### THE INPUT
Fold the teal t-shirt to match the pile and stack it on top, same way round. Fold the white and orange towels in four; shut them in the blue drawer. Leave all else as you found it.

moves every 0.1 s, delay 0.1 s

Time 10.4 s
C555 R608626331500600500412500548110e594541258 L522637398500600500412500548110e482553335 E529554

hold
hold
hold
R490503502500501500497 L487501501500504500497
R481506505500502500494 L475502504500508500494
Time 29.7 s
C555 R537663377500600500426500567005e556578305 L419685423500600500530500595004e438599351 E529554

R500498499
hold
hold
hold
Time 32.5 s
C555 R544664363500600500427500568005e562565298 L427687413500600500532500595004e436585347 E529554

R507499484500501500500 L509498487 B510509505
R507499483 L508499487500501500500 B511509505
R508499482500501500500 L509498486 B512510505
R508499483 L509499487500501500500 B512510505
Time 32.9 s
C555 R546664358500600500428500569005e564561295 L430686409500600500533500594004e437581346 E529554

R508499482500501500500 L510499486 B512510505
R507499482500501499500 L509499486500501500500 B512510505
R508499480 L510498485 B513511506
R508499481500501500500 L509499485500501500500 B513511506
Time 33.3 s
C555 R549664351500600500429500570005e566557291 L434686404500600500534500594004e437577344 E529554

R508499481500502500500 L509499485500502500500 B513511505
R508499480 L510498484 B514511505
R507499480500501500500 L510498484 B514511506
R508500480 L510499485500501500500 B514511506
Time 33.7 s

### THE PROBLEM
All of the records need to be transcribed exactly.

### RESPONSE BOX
Fold the teal t-shirt to match the pile and stack it on top, same way round. Fold the white and orange towels in four; shut them in the blue drawer. Leave all else as you found it.

moves every 0.1 s, delay 0.1 s

Time 10.4 s
C555 R608626331500600500412500548110e594541258 L522637398500600500412500548110e482553335 E529554

hold
hold
hold
R490503502500501500497 L487501501500504500497
R481506505500502500494 L475502504500508500494
Time 29.7 s
C555 R537663377500600500426500567005e556578305 L419685423500600500530500595004e438599351 E529554

R500498499
hold
hold
hold
Time 32.5 s
C555 R544664363500600500427500568005e562565298 L427687413500600500532500595004e436585347 E529554

R507499484500501500500 L509498487 B510509505
R507499483 L508499487500501500500 B511509505
R508499482500501500500 L509498486 B512510505
R508499483 L509499487500501500500 B512510505
Time 32.9 s
C555 R546664358500600500428500569005e564561295 L430686409500600500533500594004e437581346 E529554

R508499482500501500500 L510499486 B512510505
R507499482500501499500 L509499486500501500500 B512510505
R508499480 L510498485 B513511506
R508499481500501500500 L509499485500501500500 B513511506
Time 33.3 s
C555 R549664351500600500429500570005e566557291 L434686404500600500534500594004e437577344 E529554

R508499481500502500500 L509499485500502500500 B513511505
R508499480 L510498484 B514511505
R507499480500501500500 L510498484 B514511506
R508500480 L510499485500501500500 B514511506
Time 33.7 s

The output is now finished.